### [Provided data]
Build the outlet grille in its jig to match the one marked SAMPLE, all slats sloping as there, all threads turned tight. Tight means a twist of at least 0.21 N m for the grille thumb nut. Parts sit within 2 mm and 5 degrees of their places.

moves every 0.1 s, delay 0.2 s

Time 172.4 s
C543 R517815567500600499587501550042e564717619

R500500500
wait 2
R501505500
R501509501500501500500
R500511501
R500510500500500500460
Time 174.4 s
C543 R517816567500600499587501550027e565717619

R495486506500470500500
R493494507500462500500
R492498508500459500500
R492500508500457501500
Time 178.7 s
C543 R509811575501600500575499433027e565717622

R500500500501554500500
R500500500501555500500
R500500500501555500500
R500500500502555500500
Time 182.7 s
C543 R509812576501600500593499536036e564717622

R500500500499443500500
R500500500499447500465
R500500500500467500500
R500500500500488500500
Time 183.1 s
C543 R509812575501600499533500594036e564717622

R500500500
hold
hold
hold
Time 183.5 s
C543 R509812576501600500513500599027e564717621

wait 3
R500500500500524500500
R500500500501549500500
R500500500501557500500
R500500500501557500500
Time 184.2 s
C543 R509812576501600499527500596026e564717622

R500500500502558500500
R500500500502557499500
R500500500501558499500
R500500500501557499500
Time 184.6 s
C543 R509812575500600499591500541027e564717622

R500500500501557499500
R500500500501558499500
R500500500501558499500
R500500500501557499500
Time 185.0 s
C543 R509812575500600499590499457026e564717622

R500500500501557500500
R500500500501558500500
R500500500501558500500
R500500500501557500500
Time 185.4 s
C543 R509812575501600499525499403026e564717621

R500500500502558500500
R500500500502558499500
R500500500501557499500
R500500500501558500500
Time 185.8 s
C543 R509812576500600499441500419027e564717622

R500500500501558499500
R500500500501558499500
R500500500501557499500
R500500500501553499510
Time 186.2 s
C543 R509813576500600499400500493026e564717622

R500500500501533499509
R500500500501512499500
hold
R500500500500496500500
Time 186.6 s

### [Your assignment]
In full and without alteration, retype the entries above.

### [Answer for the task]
Build the outlet grille in its jig to match the one marked SAMPLE, all slats sloping as there, all threads turned tight. Tight means a twist of at least 0.21 N m for the grille thumb nut. Parts sit within 2 mm and 5 degrees of their places.

moves every 0.1 s, delay 0.2 s

Time 172.4 s
C543 R517815567500600499587501550042e564717619

R500500500
wait 2
R501505500
R501509501500501500500
R500511501
R500510500500500500460
Time 174.4 s
C543 R517816567500600499587501550027e565717619

R495486506500470500500
R493494507500462500500
R492498508500459500500
R492500508500457501500
Time 178.7 s
C543 R509811575501600500575499433027e565717622

R500500500501554500500
R500500500501555500500
R500500500501555500500
R500500500502555500500
Time 182.7 s
C543 R509812576501600500593499536036e564717622

R500500500499443500500
R500500500499447500465
R500500500500467500500
R500500500500488500500
Time 183.1 s
C543 R509812575501600499533500594036e564717622

R500500500
hold
hold
hold
Time 183.5 s
C543 R509812576501600500513500599027e564717621

wait 3
R500500500500524500500
R500500500501549500500
R500500500501557500500
R500500500501557500500
Time 184.2 s
C543 R509812576501600499527500596026e564717622

R500500500502558500500
R500500500502557499500
R500500500501558499500
R500500500501557499500
Time 184.6 s
C543 R509812575500600499591500541027e564717622

R500500500501557499500
R500500500501558499500
R500500500501558499500
R500500500501557499500
Time 185.0 s
C543 R509812575500600499590499457026e564717622

R500500500501557500500
R500500500501558500500
R500500500501558500500
R500500500501557500500
Time 185.4 s
C543 R509812575501600499525499403026e564717621

R500500500502558500500
R500500500502558499500
R500500500501557499500
R500500500501558500500
Time 185.8 s
C543 R509812576500600499441500419027e564717622

R500500500501558499500
R500500500501558499500
R500500500501557499500
R500500500501553499510
Time 186.2 s
C543 R509813576500600499400500493026e564717622

R500500500501533499509
R500500500501512499500
hold
R500500500500496500500
Time 186.6 s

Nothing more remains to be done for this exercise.